CHERIF ZAHAR Farah. Modernité arabe et patrimoine philosophique


Semestre 2
Mercredi 9h-12h
Master ouvert Licence
 
CHERIF ZAHAR Farah
Modernité arabe et patrimoine philosophique
 
Depuis le milieu du XIXe siècle, des intellectuels arabes ont développé une réflexion soutenue qui tente de comprendre les raisons de la colonisation européenne et du « déclin » culturel arabe et islamique qui l’a favorisée et cherche à sortir de cet état de déclin et à créer les conditions de la modernisation des sociétés arabo-islamiques, c’est-à-dire les conditions du progrès politique, social, technique et culturel, pour rattraper le « retard » pris sur l’Europe et l’Occident. Ces réflexions ont été au cœur de la Nahda, la « Renaissance arabe », vaste mouvement intellectuel et culturel de langue arabe, entre la seconde moitié du XIXe siècle et le milieu du XXe siècle, et les intellectuels arabes y ont apporté des réponses très diverses. Plus tard, à la fin des années 1960, la même problématique réapparaît en des termes très proches. Beaucoup d’intellectuels arabes modernistes formulent à nouveau le constat d’un déclin et d’une crise politique, sociale et culturelle des sociétés arabes. Et ils affirment que le moyen d’en sortir et d’accéder à la modernité (hadata) est d’aller puiser dans le patrimoine arabo-islamique (le turat). L’idée est que seul le patrimoine arabo-islamique permettra de construire une modernité authentique, qui ne soit ni importée ni copiée sur l’Europe et l’Occident, mais bâtie sur le passé des sociétés arabo-musulmanes.

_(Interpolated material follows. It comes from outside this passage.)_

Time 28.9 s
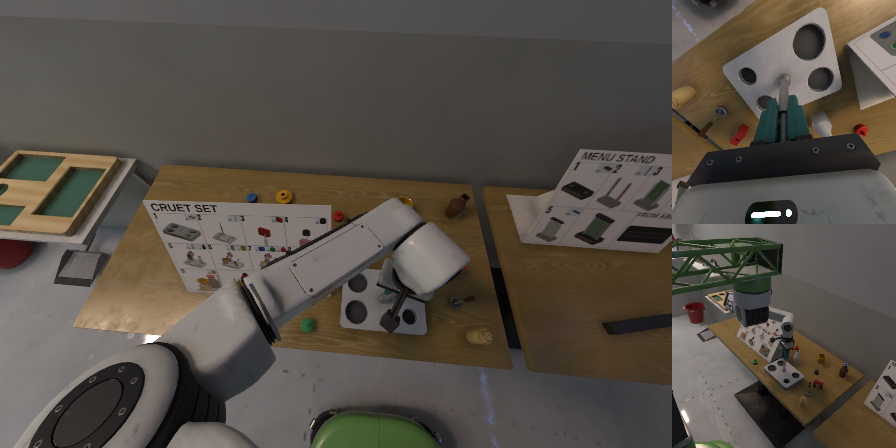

Ce cours s’intéressera à certains de ces modernistes arabes, ceux qui ont considéré que le patrimoine philosophique rationaliste arabe, notamment celui de la falsafa et d’Averroès en particulier, devait être réinvesti pour construire la modernité arabe précisément parce que c’est ce patrimoine philosophique qui a conduit l’Europe à la Renaissance, aux Lumières et à la sécularisation tandis que sa négligence a mené le monde arabo-islamique au déclin. Nous étudierons brièvement les premiers réinvestissements du patrimoine philosophique arabe par les modernistes à partir de la fin du XIXe siècle avant de nous concentrer sur les réinvestissements plus politiques et sociétaux de celui-ci à partir de la fin des années 1960, notamment chez des figures appartenant à la gauche arabe (Tayyib Tizini, Muhammad ’Abid al-Gabiri et dans une certaine mesure, Muhammad ’Imara). Nous nous intéresserons enfin à la critique du modernisme arabe et de sa promotion de la rationalité « dénudée » des Lumières européennes (’Abderrahman Taha) et nous discuterons particulièrement les travaux de Wael Hallaq, qui comme ’A. Taha, soutient la nécessité de refonder la pensée arabe contemporaine sur des concepts endogènes, issus des disciplines les plus centrales de la tradition arabo-islamique.
 
Indications bibliographiques :
M. Abed al-Jabri, Introduction à la critique de la raison arabe, Paris, La découverte/Institut du monde arabe, 1994.
A. Hourani, L’âge d’un monde arabe libéral, Paris, Atlande, 1996.
A. Von Kügelgen, Averroes und die Arabische Moderne, Brill, Leyde/New York, 1994.
A. Von Kügelgen, « A call for rationalism. Arab Averroists in the Twentieth Century », Alif : Journal of Comparative Poetics, n° 16, 1996, pp. 97-132.
W. Hallaq, Restating Orientalism : A Critique of Modern Knowledge, New York, Columbia University Press, 2018.
W. Hallaq, Reforming Modernity. Ethics and the New Human in the Philosophy of Abdurrahman Taha, New York, Columbia University Press, 2019.